La dynamique est différente.
Pour le pôle F,
c'est l'idéal qui est important,
et tout ce qui pourra paraître l'amoindrir ne sera pas accepté:
Si partir de l'élève c'est haïr le maître et détester l'école, on comprend que la diminution
des horaires, l'allégement des programmes soient ressentis comme une diminution de cet
idéal vers lequel il faut amener les élèves. Mais est-ce vraiment cela?
Pour le pôle M,
il semble que l'accent soit mis sur l'élève
et donc, prioritairment, sur la prise en compte de ce qu'il est.

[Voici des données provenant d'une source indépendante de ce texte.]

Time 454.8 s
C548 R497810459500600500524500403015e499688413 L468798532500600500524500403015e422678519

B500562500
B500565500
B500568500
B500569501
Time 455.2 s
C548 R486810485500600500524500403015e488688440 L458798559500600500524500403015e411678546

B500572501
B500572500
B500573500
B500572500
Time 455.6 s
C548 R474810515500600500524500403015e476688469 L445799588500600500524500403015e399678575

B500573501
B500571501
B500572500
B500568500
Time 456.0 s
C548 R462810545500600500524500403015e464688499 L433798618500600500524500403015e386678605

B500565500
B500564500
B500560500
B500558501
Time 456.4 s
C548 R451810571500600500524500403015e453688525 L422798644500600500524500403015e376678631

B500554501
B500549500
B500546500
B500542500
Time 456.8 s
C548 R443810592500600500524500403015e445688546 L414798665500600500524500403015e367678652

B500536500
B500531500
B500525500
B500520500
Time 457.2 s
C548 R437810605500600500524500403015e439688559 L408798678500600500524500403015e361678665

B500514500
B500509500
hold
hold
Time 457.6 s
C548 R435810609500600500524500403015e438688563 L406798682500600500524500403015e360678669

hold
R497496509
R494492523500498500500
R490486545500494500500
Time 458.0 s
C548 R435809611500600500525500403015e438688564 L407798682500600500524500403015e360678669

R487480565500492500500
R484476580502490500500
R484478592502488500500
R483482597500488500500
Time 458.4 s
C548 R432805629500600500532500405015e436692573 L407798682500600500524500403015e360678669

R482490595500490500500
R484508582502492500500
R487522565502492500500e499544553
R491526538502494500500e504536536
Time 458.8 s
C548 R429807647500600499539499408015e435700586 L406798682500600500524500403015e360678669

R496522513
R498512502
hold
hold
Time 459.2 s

« Des corporatistes étroits ont empêché la loi de 1989 qui place l'élève au centre du système
éducatif et qui fait des parents des partenaires à part entière de l'école, de s'appliquer
pleinement »(cm).
Il se crée alors un double mouvement dû à une double dissymétrie : « La parole de l'éducateur est
première. Son antériorité n'est pas seulement chronologique, elle est aussi ontologique: il porte et
présente le monde à ceux qui arrivent. Mais la parole de l'éducateur n'est pas "dernière": en effet,
son projet est bien de susciter une autre parole dont le texte ne soit pas écrit à l'avance. Il n'y a pas
d'équivalence" entre l'éducateur et l'éduqué, mais bien une double dissymétrie: dissymétrie de
l'enseignement qui place l'éducateur en amont et au dessus de l'éduqué; dissymétrie de
l'apprentissage qui place l'éduqué en position de s'approprier, de prolonger et de démentir ce qui
lui a été enseigné. C'est cette seconde dissymétrie qui permet à l'éducation de n'être pas seulement
reproduction »(m).
Dans ce pôle "l'élève est au centre du système" et "l'aide individualisée" représente une
avancée importante.
« Ni retour en arrière, ni fuite en avant, ni invectives: une réflexion collective pour que
la société regarde son école en face ».
« Il peut y avoir dans l'enseignement des dérives qu'il faut combattre; mais pas avant
d'avoir reconnu et mesuré l'ampleur des difficultés. Or elles tiennent aux élèves. Non
qu'ils soient moins vifs ou moins intelligents; ce n'est pas une question de niveau mais de
comportement. Beaucoup d'entre eux ne se comportent plus comme des élèves; on ne
sait plus comment les faire travailler et, sans travail, quelque chose d'essentiel se défait,
qui est grave pour la société toute entière. Cette situation radicalement nouvelle n'appelle
pas des diatribes, mais un travail d'analyse et d'explication qu'il n'y a pas plusieurs
façons d'entreprendre; la méthode est la même que pour tout travail universitaire. »
....et par cet éditorial, j'ai souhaité participer à cette réflexion collective.